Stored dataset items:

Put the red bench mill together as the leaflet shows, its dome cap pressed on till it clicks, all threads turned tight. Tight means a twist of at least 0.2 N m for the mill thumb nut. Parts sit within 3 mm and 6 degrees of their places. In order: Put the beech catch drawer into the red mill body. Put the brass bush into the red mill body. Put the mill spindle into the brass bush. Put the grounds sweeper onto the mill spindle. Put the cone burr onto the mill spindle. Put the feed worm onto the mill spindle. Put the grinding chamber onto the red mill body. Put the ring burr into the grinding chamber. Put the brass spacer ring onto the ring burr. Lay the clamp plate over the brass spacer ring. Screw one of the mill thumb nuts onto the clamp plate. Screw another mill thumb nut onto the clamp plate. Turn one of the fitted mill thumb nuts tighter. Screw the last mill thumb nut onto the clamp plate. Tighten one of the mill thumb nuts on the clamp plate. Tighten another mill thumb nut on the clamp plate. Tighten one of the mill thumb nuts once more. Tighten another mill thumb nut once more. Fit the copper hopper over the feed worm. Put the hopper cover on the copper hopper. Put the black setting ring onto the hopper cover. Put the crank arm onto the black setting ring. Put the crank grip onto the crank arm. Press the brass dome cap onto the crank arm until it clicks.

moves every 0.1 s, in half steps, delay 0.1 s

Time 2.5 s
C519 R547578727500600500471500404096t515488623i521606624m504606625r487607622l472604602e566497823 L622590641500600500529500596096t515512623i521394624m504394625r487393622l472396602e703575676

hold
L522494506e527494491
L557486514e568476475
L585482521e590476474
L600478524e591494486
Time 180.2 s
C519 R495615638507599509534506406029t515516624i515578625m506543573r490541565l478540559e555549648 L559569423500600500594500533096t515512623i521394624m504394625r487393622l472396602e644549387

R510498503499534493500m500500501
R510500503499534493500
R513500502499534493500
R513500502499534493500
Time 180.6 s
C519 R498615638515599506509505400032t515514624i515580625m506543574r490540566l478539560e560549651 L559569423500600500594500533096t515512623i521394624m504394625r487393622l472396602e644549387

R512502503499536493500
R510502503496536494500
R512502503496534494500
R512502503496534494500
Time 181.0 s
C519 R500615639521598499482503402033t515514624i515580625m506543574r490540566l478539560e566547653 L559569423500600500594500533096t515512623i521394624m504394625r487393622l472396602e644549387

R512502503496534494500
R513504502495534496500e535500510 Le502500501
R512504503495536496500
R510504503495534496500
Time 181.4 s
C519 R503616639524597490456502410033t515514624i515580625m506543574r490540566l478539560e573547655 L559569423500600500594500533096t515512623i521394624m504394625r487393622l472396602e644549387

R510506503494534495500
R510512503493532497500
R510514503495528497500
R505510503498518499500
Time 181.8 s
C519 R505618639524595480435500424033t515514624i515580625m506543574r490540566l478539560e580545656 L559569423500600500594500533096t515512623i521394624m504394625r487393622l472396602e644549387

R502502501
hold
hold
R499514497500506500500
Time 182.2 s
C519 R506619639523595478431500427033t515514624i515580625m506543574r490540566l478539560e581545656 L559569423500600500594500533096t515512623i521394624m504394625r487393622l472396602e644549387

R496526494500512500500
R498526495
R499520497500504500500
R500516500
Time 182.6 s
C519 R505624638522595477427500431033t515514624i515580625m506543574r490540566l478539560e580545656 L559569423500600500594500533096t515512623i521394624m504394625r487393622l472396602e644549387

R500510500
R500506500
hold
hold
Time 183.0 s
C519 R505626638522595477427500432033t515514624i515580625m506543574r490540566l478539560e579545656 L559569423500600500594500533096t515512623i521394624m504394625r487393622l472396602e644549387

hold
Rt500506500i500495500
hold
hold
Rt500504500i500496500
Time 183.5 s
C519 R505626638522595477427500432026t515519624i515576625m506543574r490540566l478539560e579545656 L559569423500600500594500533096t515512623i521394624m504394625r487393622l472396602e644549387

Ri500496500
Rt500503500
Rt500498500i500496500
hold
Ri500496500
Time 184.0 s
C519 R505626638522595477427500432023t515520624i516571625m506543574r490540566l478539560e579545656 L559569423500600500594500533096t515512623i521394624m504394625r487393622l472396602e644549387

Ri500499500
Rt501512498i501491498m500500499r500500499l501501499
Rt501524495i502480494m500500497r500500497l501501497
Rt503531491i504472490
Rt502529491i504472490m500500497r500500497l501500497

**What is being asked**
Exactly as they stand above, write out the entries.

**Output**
Put the red bench mill together as the leaflet shows, its dome cap pressed on till it clicks, all threads turned tight. Tight means a twist of at least 0.2 N m for the mill thumb nut. Parts sit within 3 mm and 6 degrees of their places. In order: Put the beech catch drawer into the red mill body. Put the brass bush into the red mill body. Put the mill spindle into the brass bush. Put the grounds sweeper onto the mill spindle. Put the cone burr onto the mill spindle. Put the feed worm onto the mill spindle. Put the grinding chamber onto the red mill body. Put the ring burr into the grinding chamber. Put the brass spacer ring onto the ring burr. Lay the clamp plate over the brass spacer ring. Screw one of the mill thumb nuts onto the clamp plate. Screw another mill thumb nut onto the clamp plate. Turn one of the fitted mill thumb nuts tighter. Screw the last mill thumb nut onto the clamp plate. Tighten one of the mill thumb nuts on the clamp plate. Tighten another mill thumb nut on the clamp plate. Tighten one of the mill thumb nuts once more. Tighten another mill thumb nut once more. Fit the copper hopper over the feed worm. Put the hopper cover on the copper hopper. Put the black setting ring onto the hopper cover. Put the crank arm onto the black setting ring. Put the crank grip onto the crank arm. Press the brass dome cap onto the crank arm until it clicks.

moves every 0.1 s, in half steps, delay 0.1 s

Time 2.5 s
C519 R547578727500600500471500404096t515488623i521606624m504606625r487607622l472604602e566497823 L622590641500600500529500596096t515512623i521394624m504394625r487393622l472396602e703575676

hold
L522494506e527494491
L557486514e568476475
L585482521e590476474
L600478524e591494486
Time 180.2 s
C519 R495615638507599509534506406029t515516624i515578625m506543573r490541565l478540559e555549648 L559569423500600500594500533096t515512623i521394624m504394625r487393622l472396602e644549387

R510498503499534493500m500500501
R510500503499534493500
R513500502499534493500
R513500502499534493500
Time 180.6 s
C519 R498615638515599506509505400032t515514624i515580625m506543574r490540566l478539560e560549651 L559569423500600500594500533096t515512623i521394624m504394625r487393622l472396602e644549387

R512502503499536493500
R510502503496536494500
R512502503496534494500
R512502503496534494500
Time 181.0 s
C519 R500615639521598499482503402033t515514624i515580625m506543574r490540566l478539560e566547653 L559569423500600500594500533096t515512623i521394624m504394625r487393622l472396602e644549387

R512502503496534494500
R513504502495534496500e535500510 Le502500501
R512504503495536496500
R510504503495534496500
Time 181.4 s
C519 R503616639524597490456502410033t515514624i515580625m506543574r490540566l478539560e573547655 L559569423500600500594500533096t515512623i521394624m504394625r487393622l472396602e644549387

R510506503494534495500
R510512503493532497500
R510514503495528497500
R505510503498518499500
Time 181.8 s
C519 R505618639524595480435500424033t515514624i515580625m506543574r490540566l478539560e580545656 L559569423500600500594500533096t515512623i521394624m504394625r487393622l472396602e644549387

R502502501
hold
hold
R499514497500506500500
Time 182.2 s
C519 R506619639523595478431500427033t515514624i515580625m506543574r490540566l478539560e581545656 L559569423500600500594500533096t515512623i521394624m504394625r487393622l472396602e644549387

R496526494500512500500
R498526495
R499520497500504500500
R500516500
Time 182.6 s
C519 R505624638522595477427500431033t515514624i515580625m506543574r490540566l478539560e580545656 L559569423500600500594500533096t515512623i521394624m504394625r487393622l472396602e644549387

R500510500
R500506500
hold
hold
Time 183.0 s
C519 R505626638522595477427500432033t515514624i515580625m506543574r490540566l478539560e579545656 L559569423500600500594500533096t515512623i521394624m504394625r487393622l472396602e644549387

hold
Rt500506500i500495500
hold
hold
Rt500504500i500496500
Time 183.5 s
C519 R505626638522595477427500432026t515519624i515576625m506543574r490540566l478539560e579545656 L559569423500600500594500533096t515512623i521394624m504394625r487393622l472396602e644549387

Ri500496500
Rt500503500
Rt500498500i500496500
hold
Ri500496500
Time 184.0 s
C519 R505626638522595477427500432023t515520624i516571625m506543574r490540566l478539560e579545656 L559569423500600500594500533096t515512623i521394624m504394625r487393622l472396602e644549387

Ri500499500
Rt501512498i501491498m500500499r500500499l501501499
Rt501524495i502480494m500500497r500500497l501501497
Rt503531491i504472490
Rt502529491i504472490m500500497r500500497l501500497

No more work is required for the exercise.